Es soll nicht verschwiegen werden. Es gab nicht nur diesen, aber vor allem diesen Mann, der zur Zeit im Expedit eines Verlages in Gröz sich ein Zubrot zur Rente verdient, der gegen die Aufgabe des Franz-Dinghofer-Preises, des Symposiums, gegen die Schließung des Institutes war, bis zum Ende leistete er harten Widerstand.

Nun, im Expedit des Verlags, wird erzählt, soll er unentwegt ein Lied von dem Mann aus den Bergen nur abspielen, das vom Edelweiß und seinem Schützer, der hart wie Gletsche- reis.

Seine Kameraderie war zwar gesinnungsgemäß seiner Meinung. Auch sie hätte es recht gesehen, malten sich das schon aus, wie das sein wird, die Feierlichkeiten zu einhundertfünfzig Jahre Österreich in der Kornblumenblüte.

Es soll, dies nur kurz eingeschoben, von noch einem Mann berichtet werden, nämlich von dem Hauptverantwortlichen dieses Berichts.

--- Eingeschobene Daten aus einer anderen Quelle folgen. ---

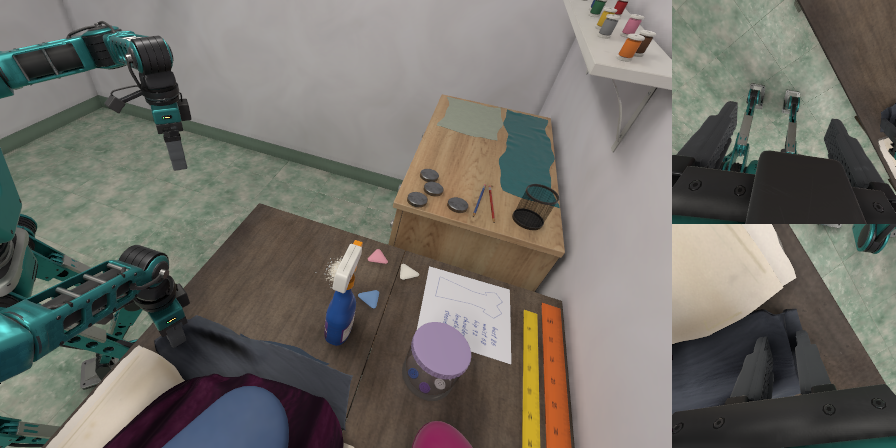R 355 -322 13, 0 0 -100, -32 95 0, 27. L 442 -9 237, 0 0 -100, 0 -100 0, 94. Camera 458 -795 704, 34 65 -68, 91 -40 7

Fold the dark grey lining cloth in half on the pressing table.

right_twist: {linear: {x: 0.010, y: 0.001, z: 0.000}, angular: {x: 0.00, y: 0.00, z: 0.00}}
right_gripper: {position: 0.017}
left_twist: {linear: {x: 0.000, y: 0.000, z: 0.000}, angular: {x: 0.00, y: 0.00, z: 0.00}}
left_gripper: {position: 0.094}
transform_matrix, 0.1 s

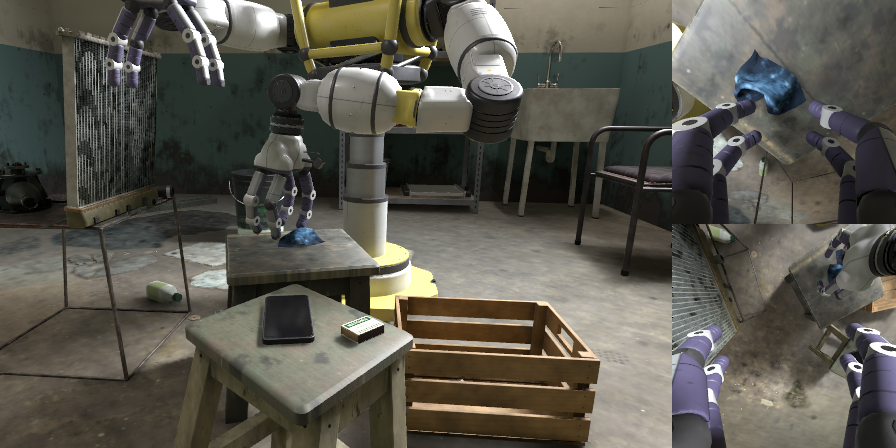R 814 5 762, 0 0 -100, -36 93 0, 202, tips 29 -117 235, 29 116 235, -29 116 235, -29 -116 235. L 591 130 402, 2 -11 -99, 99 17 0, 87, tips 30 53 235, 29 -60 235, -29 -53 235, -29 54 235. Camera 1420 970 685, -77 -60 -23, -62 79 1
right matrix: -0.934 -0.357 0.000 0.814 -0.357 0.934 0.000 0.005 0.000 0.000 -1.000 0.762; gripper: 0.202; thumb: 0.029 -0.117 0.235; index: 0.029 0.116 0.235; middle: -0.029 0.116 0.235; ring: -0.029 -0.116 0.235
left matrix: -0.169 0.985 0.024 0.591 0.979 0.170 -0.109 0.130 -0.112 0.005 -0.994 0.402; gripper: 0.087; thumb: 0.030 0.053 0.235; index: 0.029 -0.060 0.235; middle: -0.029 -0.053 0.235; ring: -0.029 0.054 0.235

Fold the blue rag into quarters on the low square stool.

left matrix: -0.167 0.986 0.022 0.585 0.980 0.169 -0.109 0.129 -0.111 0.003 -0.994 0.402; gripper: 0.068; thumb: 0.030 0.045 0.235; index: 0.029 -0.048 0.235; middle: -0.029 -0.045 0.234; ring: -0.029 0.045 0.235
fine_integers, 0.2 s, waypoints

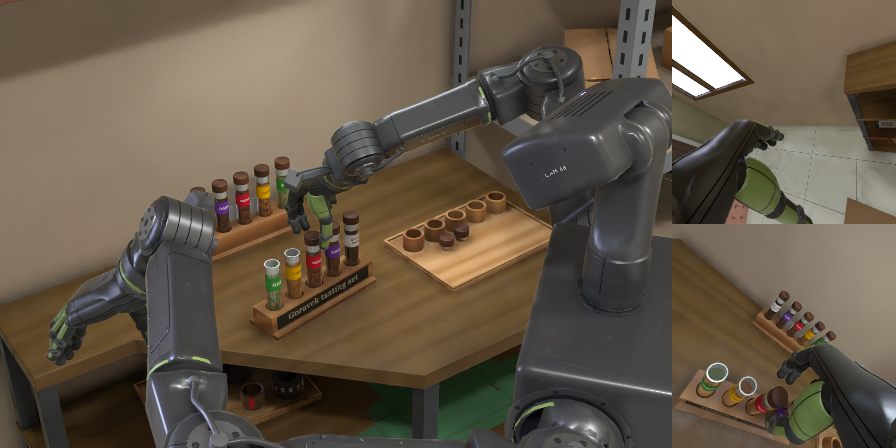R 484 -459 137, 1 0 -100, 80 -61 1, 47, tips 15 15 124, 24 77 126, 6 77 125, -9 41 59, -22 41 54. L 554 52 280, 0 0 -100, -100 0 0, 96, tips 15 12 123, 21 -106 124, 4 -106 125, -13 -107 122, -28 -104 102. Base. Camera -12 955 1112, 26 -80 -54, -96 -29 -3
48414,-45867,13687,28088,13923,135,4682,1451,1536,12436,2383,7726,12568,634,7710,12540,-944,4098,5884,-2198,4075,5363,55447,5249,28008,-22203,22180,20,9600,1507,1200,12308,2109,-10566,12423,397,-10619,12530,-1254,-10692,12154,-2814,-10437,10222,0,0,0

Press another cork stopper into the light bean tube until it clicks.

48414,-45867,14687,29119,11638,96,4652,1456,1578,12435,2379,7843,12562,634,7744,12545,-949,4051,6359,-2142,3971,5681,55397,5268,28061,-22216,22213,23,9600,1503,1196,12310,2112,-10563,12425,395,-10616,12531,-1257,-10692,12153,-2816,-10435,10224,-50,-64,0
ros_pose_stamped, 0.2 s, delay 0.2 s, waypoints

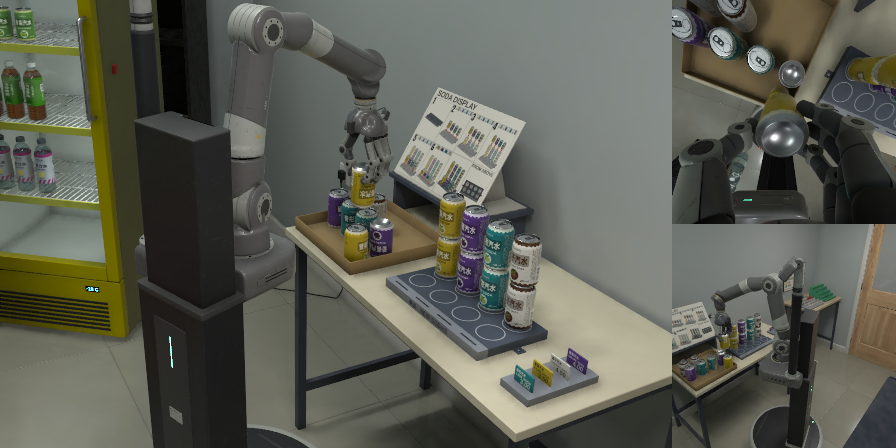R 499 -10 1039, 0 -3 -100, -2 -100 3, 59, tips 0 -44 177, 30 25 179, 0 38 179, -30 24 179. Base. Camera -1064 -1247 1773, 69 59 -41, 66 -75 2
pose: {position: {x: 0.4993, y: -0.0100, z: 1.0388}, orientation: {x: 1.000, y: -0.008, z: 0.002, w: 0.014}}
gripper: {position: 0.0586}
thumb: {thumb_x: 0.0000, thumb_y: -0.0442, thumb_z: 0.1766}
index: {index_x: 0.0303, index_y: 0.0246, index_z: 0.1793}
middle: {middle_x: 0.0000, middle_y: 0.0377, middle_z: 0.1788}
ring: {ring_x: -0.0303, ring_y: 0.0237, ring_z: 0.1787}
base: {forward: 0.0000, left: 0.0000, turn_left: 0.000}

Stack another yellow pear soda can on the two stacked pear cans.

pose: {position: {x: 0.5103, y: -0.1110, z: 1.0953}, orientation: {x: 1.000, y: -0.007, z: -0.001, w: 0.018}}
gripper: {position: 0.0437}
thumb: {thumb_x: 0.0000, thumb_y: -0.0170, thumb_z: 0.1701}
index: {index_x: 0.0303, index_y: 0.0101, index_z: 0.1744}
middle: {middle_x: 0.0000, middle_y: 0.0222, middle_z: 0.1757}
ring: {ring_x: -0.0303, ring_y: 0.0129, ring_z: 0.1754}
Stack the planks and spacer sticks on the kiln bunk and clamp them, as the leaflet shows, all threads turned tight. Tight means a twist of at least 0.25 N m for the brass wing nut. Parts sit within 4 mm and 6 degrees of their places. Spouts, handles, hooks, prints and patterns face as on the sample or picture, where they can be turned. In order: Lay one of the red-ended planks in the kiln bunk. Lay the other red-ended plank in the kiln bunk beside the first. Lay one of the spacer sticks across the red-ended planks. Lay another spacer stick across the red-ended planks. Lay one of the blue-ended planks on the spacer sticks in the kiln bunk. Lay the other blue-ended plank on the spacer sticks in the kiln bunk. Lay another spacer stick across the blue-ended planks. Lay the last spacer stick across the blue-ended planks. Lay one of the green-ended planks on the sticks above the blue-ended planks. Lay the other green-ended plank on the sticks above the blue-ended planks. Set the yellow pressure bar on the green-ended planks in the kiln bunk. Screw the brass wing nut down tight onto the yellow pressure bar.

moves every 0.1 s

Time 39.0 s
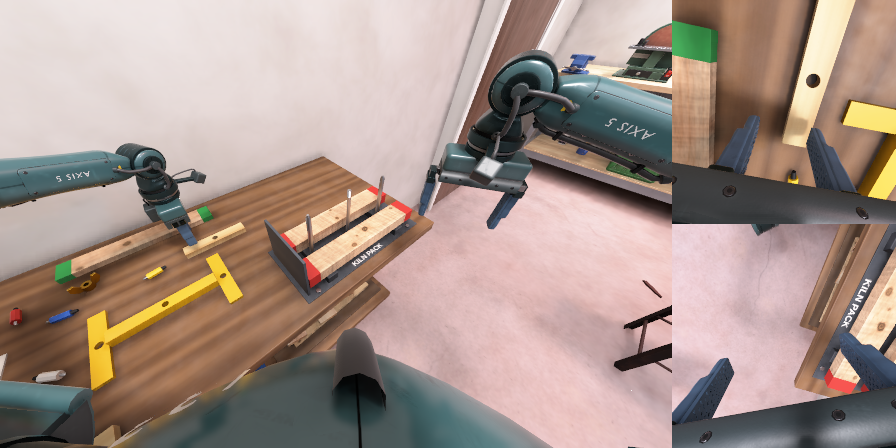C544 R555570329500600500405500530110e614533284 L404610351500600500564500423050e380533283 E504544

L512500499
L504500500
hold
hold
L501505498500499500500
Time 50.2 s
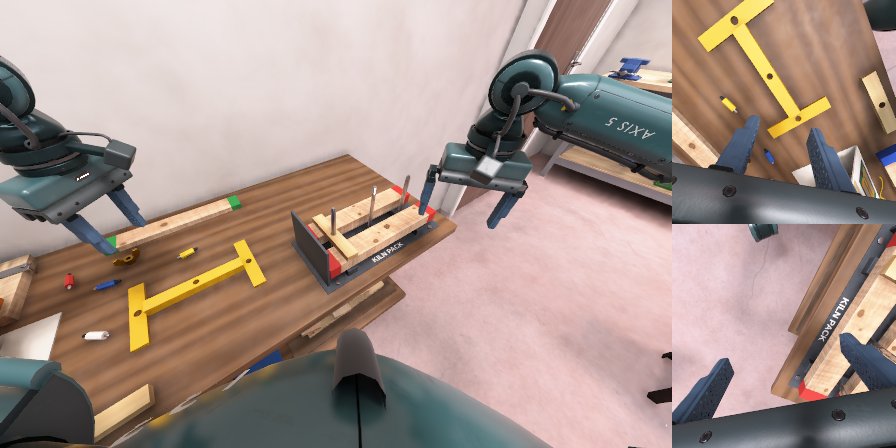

Er soll einmal auf die Frage, ob er davon wisse, daß neben diesem Bericht es noch einen Bericht gäbe, der täglich erscheine, verneint haben, davon Kenntnis zu haben. Aber er stehe immer recht bereit, sollte er beauftragt werden, auch das zu untersuchen. Was aus ihm geworden ist, was er zur Zeit macht, ist nicht bekannt. Vielleicht hat er den Auftrag doch noch erhalten und untersucht nachträglich nun den täglich erscheinenden Bericht.

Bis ihm, also dem im Expedit sich ein Zubrot verdienenden Rentner, und seiner Kameraderie allerdings der Gedanke kam, den Preis, das Symposium und das Institut umzubenennen, war es zu spät. Der neue Namensgeber war zwar schnell gefunden, aber zu spät. Dabei hätte der neue Pate, ach, doch alle Kriterien erfüllt, die der Partei wesentlich. Wesentlich wäre ihr gewesen, mit der Umbenennung ein Zeichen ihres Bekenntnisses zur Übernationalität zu setzen, aber auch ein Zeichen ihrer uneingeschränkten Bejahung Europas. So wäre ihr, kaum war der Name gefunden, klar gewesen, mit dem neuen Namensgeber für Dinghofer-Preis und Dinghofer-Institut und Dinghofer-Symposium dürfe nicht dem Nationalen gehuldigt werden, somit es keiner aus dem Österreichischen sein, der neue Namensgeber als Ausdruck des Übernationalen, also einer aus einem Lande am Meer. Die Einigung auf ein übernationales Kind seiner Zeit als neuen Preispaten wäre rasch zu erzielen gewesen, einen kurzen Vormittag nur nähme dies in Anspruch.

Es käme ihr als Pate für Preis und Institut und Symposium nur einer in Frage.

Ein ehemaliger Ministro dell’Interno, der in 18 erstmals auf diesem seinem Stuhl …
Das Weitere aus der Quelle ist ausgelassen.